I am curious to know which parts of Step 6 were easier or harder for you. Did you find yourself automatically plowing through your meal without "being present" like I do sometimes? What did you discover as you let hunger be your guide? When I am very intentional about it, I find that I have a habit of eating a lot, just to eat. Our bodies really can be amazing at managing our need for energy (food) if we pay attention.
Ok, how about managing what was on your plate? Did you fill at least half of your plate up with veggies, as well as prioritize some protein and quality fat? If you're still working on it, that's okay. You can continue to work on this "skill" in your whole food lifestyle and keep moving on to Step 7!
Step 7: Purge
Now is the time to see how attached you are to the "foods" in your pantry... 🙂 I debated on whether or not to put this step earlier on in this series but decided to have it where it is.
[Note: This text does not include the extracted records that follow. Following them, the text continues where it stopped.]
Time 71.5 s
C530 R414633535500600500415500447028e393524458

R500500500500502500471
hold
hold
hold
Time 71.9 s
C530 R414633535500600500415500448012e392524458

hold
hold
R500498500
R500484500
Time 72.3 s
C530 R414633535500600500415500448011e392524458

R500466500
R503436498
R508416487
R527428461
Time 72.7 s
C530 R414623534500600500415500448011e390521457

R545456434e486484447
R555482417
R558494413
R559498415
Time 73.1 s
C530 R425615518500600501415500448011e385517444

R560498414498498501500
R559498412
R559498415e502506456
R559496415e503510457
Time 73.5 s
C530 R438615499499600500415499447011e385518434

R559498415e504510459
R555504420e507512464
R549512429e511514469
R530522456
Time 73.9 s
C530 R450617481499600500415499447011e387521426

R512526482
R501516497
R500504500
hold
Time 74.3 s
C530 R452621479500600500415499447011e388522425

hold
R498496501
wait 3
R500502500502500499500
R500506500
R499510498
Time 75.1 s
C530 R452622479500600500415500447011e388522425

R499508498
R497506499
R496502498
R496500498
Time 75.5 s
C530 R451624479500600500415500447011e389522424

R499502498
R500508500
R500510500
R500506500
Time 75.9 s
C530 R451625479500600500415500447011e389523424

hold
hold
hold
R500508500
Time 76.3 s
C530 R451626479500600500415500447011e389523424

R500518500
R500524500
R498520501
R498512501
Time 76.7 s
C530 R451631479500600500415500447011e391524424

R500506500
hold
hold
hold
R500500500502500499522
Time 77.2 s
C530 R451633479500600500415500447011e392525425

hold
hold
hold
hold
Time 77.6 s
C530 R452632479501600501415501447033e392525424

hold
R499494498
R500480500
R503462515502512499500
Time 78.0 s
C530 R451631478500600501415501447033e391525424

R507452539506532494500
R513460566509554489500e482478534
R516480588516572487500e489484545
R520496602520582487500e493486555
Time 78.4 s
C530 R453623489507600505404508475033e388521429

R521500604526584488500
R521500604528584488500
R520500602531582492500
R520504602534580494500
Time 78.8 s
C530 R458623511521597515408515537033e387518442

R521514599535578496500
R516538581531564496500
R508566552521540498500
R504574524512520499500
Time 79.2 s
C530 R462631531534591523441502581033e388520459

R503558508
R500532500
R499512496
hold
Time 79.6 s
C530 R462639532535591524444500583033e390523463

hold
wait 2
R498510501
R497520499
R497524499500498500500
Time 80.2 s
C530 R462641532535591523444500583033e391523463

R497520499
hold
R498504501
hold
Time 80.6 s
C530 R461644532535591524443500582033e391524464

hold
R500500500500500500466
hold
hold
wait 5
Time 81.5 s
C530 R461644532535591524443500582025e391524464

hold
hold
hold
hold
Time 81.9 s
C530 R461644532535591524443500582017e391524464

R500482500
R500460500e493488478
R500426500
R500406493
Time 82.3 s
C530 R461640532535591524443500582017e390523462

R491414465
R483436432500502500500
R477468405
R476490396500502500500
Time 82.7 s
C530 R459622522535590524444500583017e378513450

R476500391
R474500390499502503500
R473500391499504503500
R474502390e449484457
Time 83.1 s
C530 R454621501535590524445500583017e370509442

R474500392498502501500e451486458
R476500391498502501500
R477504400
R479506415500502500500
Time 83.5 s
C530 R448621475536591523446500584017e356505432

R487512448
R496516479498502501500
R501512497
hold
I didn't want you to feel deprived or be too put off from the very beginning. The picture above is the "purge" we did about 4 years ago! We had been married for less than 2 years, living in a townhouse, and no babies yet. So it wasn't a ton of food, but it certainly felt substantial to us at the time.
For many of us, if the less optimal food is available, we'll eat it. Emotions are going to fire up at unpredictable moments, we are tired, or bored, and the most accessible and convenient foods will be devoured first. The main point of this step, is to make healthy food choices easier! This is not going to be a lengthy to read but will require some time on your own to complete it. Take a big breath... put on your big kid pants... because here it goes!
- Gather up a few empty garbage bags and/or boxes (and put on some enjoyable music!).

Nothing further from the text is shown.